Companies like Unitree have demonstrated this advantage concretely. The company's humanoid robots and quadrupedal robots cost a fraction of their American-made equivalents while offering comparable or superior capabilities — a price-to-performance ratio that could prove decisive in commercial markets.

What worries Lee most: not AGI, but the race itself

Despite his generally measured tone about China's AI development, Lee expressed concern about one area where he believes the global AI community faces real danger — not the far-future risk of superintelligent AI, but the near-term consequences of moving too fast.

When asked about AGI risks, Lee reframed the question. "I'm less afraid of AI becoming self-aware and causing danger for humans in the short term," he said, "but more worried about it being used by bad people to do terrible things, or by the AI race pushing people to work so hard, so fast and furious and move fast and break things that they build products that have problems and holes to be exploited."
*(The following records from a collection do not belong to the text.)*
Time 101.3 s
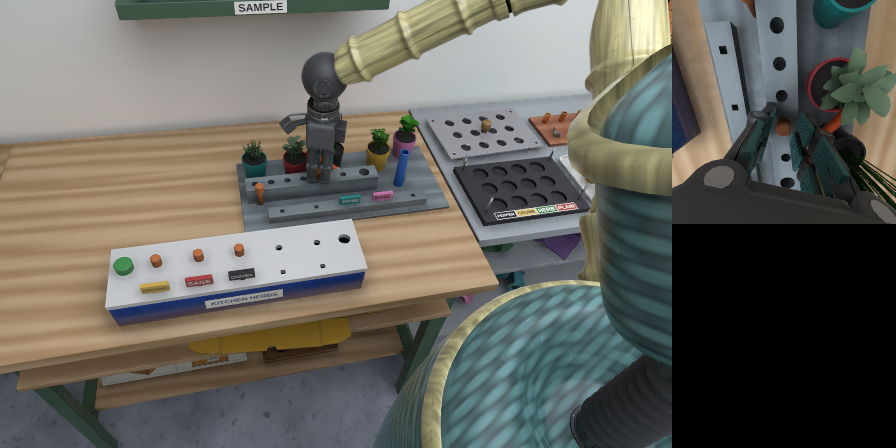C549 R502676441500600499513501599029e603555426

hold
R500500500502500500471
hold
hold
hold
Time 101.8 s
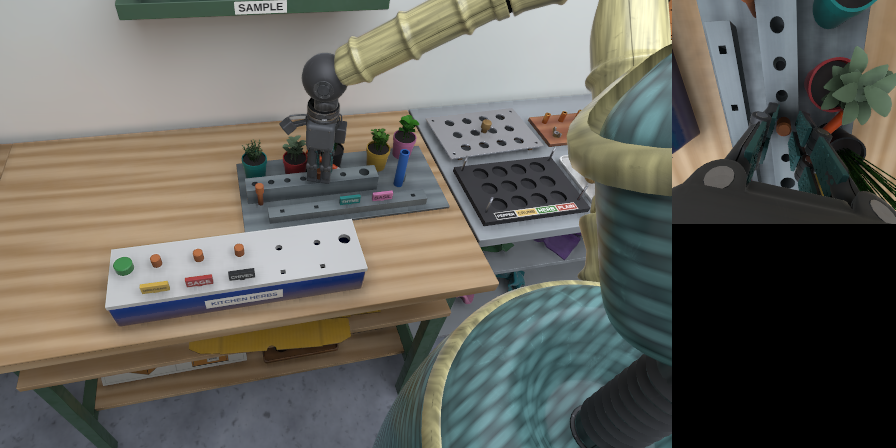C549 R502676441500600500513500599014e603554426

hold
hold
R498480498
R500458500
He continued: "I'm very worried about that. In fact, I think some terrible event will happen that will be a wake up call from this sort of problem."

Lee's perspective carries unusual weight because of his unique vantage point spanning both Chinese and American AI development. Over a career spanning more than three decades, he has held senior positions at Apple, Microsoft, and Google, while also founding Sinovation Ventures, which has invested in more than 400 companies across both countries. His AI company, 01.AI, founded in 2023, has released several open-source models that rank among the most capable in the world.
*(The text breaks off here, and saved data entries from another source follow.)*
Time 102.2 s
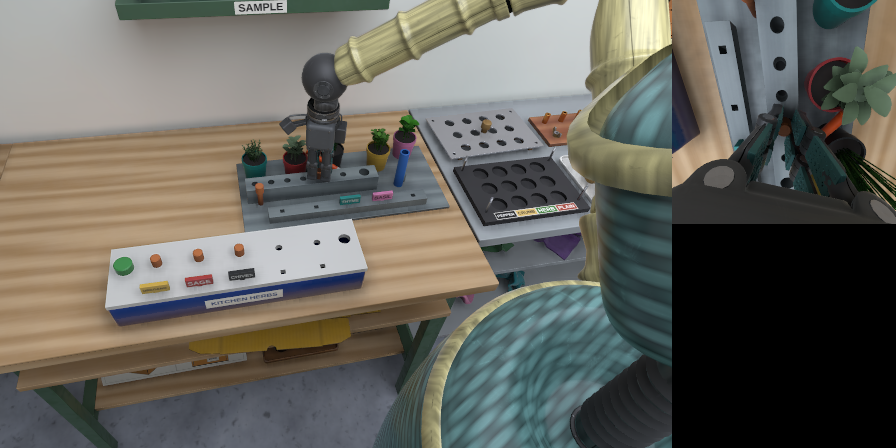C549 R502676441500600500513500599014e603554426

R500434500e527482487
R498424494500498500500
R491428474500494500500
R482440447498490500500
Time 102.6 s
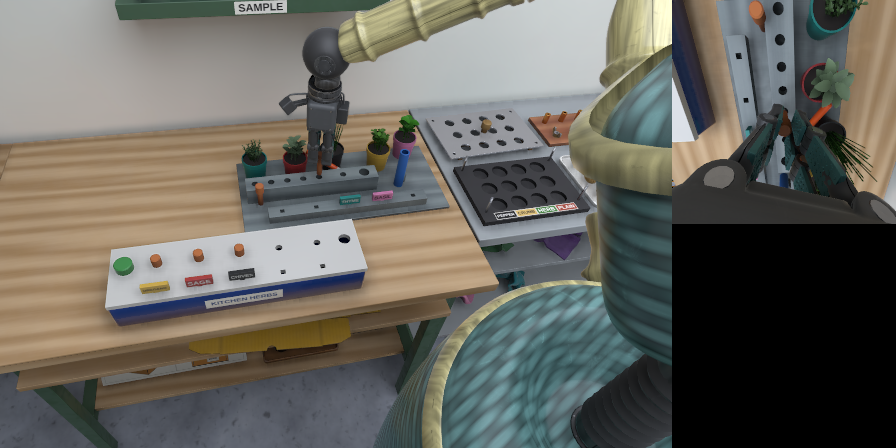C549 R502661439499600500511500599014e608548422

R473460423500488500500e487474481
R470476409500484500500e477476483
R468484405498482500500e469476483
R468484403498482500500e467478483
For American companies and policymakers, Lee's analysis presents a complex strategic picture. The United States appears to have clear advantages in enterprise AI software, fundamental research, and computing infrastructure. But China is moving faster in consumer applications, manufacturing robotics at lower costs, and potentially pulling ahead in open-source model development.
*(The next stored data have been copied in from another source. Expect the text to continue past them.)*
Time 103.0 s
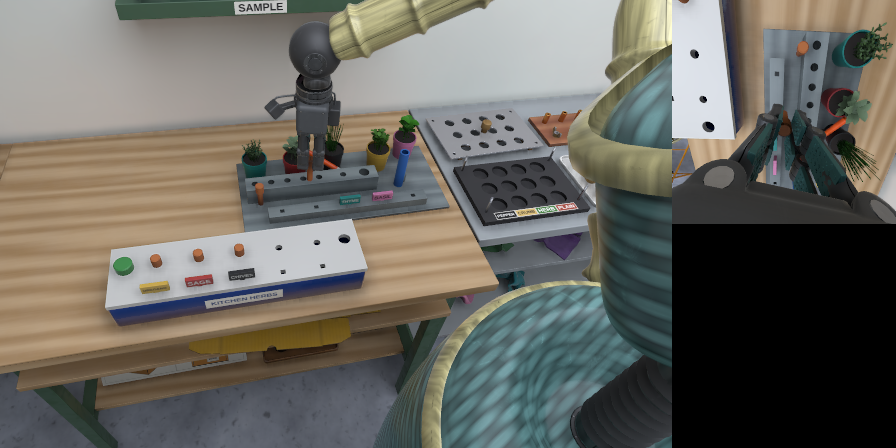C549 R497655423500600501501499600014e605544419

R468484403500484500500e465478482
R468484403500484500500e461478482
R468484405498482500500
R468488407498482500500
The bifurcation suggests that rather than a single "winner" in AI, the world may be heading toward a technology landscape where different countries excel in different domains — with all the economic and geopolitical complications that implies.

As the TED AI conference continued Wednesday, Lee's assessment hung over subsequent discussions. His message seemed clear: the AI race is not one contest, but many — and the United States and China are each winning different races.

Standing in the conference hall afterward, one venture capitalist, who asked not to be named, summed up the mood in the room: "We're not competing with China anymore. We're competing on parallel tracks." Whether those tracks eventually converge — or diverge into entirely separate technology ecosystems — may be the defining question of the next decade.